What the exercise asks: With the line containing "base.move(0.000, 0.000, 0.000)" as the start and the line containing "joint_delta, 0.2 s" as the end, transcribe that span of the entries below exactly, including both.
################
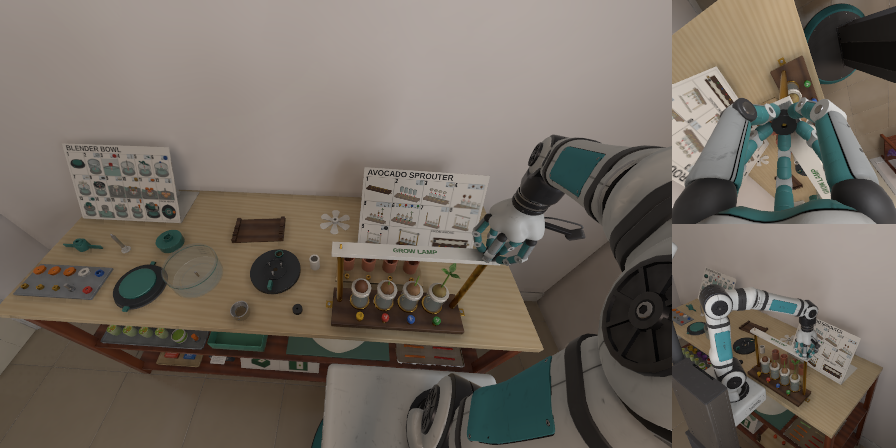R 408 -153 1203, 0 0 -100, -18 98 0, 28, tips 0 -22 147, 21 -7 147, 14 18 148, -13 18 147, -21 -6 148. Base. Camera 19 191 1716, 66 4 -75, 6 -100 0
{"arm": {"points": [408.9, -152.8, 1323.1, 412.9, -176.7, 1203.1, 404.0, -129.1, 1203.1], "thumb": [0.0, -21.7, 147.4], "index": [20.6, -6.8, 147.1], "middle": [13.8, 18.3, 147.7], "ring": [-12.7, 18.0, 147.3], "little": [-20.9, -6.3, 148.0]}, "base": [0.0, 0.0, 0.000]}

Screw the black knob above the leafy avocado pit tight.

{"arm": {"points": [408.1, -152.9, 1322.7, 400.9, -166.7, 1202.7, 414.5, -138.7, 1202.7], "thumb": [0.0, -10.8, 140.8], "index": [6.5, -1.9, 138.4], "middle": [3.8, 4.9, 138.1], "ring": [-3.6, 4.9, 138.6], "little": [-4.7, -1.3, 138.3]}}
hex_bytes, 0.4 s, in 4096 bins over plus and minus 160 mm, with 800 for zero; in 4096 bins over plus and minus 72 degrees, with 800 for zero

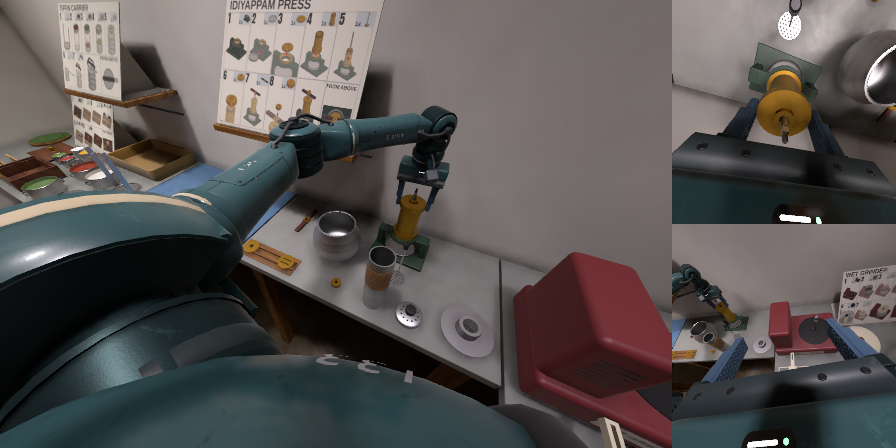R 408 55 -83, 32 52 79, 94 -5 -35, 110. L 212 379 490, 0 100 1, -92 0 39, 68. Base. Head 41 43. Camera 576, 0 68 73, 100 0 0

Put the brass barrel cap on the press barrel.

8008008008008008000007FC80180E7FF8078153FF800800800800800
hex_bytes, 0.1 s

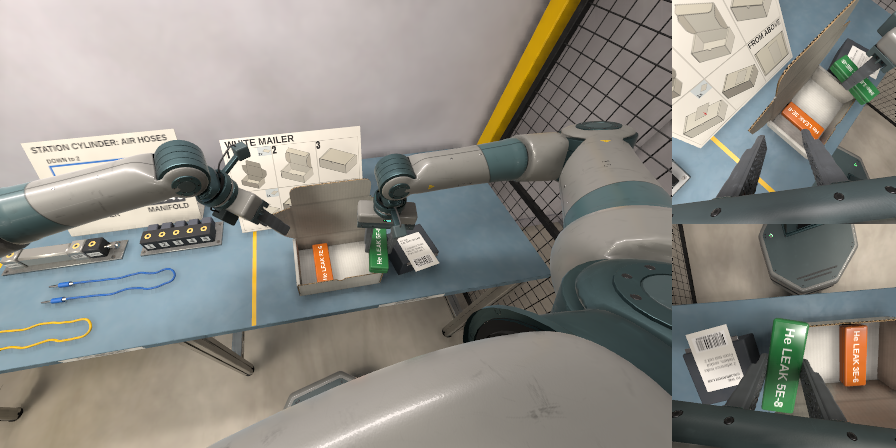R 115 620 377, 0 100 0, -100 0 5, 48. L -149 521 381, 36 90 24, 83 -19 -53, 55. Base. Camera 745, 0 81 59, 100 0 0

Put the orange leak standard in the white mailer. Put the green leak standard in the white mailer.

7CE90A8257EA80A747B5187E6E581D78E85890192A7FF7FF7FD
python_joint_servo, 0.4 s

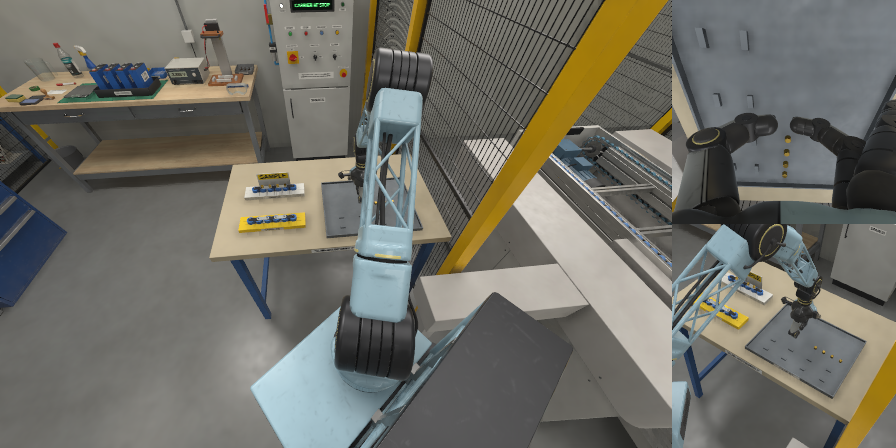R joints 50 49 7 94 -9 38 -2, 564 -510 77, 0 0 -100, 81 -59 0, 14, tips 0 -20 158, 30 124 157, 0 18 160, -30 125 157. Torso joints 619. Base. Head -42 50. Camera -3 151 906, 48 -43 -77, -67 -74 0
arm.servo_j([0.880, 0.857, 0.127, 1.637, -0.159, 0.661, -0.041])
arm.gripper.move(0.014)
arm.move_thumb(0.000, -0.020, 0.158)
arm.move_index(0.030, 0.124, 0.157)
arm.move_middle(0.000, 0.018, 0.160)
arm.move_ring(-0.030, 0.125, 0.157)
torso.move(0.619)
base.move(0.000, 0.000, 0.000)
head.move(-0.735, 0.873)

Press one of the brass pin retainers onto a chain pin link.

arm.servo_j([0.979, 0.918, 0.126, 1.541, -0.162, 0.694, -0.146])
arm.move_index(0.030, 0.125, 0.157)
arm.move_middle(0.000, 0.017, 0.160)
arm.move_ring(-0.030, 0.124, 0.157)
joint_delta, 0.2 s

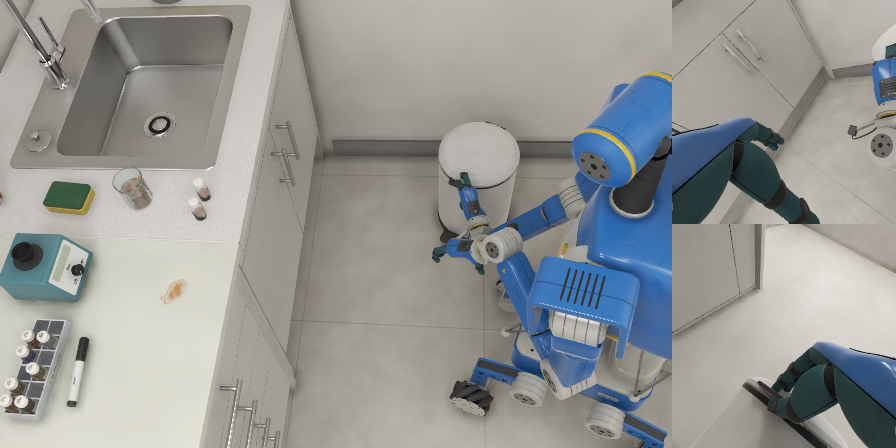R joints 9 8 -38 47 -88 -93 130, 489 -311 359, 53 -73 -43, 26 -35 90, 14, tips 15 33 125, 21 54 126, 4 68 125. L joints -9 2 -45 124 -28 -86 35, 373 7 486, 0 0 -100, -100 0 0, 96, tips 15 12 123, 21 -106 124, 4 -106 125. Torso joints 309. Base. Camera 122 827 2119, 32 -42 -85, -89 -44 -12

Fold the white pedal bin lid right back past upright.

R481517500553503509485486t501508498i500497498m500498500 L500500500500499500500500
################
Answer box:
base.move(0.000, 0.000, 0.000)
head.move(-0.735, 0.873)

Press one of the brass pin retainers onto a chain pin link.

arm.servo_j([0.979, 0.918, 0.126, 1.541, -0.162, 0.694, -0.146])
arm.move_index(0.030, 0.125, 0.157)
arm.move_middle(0.000, 0.017, 0.160)
arm.move_ring(-0.030, 0.124, 0.157)
joint_delta, 0.2 s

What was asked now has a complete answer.